God’s insatiable desire to love you in spite of you can never be quenched.
If I could ask anything of God today it would be that He would reveal to you His mighty loving kindness.
Hear and answer me, O Lord, for Your loving–kindness is sweet and comforting; according to Your plenteous tender mercy and steadfast love turn to me.
Today I want to reveal to you a secret in the word of God – the revelation of God’s Chesed – His loving kindness, and how it is His everlasting passion to do good to those who are in covenant with Him in spite of their faults and failings.
King David knew and understood God’s loving kindness and how it was there for him as part of God’s covenant promise to him.

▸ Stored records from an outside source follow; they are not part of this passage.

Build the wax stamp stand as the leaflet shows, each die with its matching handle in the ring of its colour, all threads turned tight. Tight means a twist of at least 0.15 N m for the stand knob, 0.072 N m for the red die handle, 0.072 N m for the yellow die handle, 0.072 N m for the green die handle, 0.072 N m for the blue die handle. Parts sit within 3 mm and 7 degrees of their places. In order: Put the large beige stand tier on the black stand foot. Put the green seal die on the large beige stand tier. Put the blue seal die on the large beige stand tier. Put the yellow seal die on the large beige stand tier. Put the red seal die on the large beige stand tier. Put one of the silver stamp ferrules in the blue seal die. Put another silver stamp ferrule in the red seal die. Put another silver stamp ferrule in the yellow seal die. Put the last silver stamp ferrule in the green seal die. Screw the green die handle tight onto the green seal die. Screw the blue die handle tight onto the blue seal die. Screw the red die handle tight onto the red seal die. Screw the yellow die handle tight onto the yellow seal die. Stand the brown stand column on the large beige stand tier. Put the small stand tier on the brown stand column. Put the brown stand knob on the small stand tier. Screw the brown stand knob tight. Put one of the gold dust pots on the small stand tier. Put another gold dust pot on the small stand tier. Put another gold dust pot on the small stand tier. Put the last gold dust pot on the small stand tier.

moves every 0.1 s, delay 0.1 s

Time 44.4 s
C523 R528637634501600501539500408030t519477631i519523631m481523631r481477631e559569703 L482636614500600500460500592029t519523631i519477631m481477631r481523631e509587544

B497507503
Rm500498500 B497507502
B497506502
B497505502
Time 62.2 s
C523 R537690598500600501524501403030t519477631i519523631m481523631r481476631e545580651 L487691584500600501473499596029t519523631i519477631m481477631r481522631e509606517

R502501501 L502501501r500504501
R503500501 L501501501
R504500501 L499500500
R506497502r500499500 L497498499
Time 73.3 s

Ps 18:50 – strong deliverance came to David through God’s loving kindness. Vs50 He gives great [a]deliverance to His king, and shows loving kindness to His anointed,
To David and his [b]descendants forever.(NASB)
Ps 31:7 – When in great trouble and adversity, David rejoices in God’s loving kindness. Vs7 I will rejoice and be glad in Your loving kindness, Because You have seen my affliction; You have known the troubles of my soul (NASB)
Ps 51:1 – After great failure, deal with me according to your loving kindness. Vs 1 Have mercy upon me, O God, According to Your loving kindness; According to the multitude of Your tender mercies, Blot out my transgressions.(NKJV)
King David deeply understood the loving kindness of God. 127 times loving kindness is mentioned just in Psalms alone. The phrase “Your mercy and loving kindness endures forever is mentioned 43 times.
Chesed is a Hebrew word commonly translated as “loving-kindness,” “kindness” or “love.” Chesed is central to Jewish ethics and Jewish theology. Many Jewish thinkers view chesed as the primary virtue. Chesed is valued by religious Jews of all denominations. It is considered a virtue on its own, and also for its contribution to tikkun olam (repairing the world)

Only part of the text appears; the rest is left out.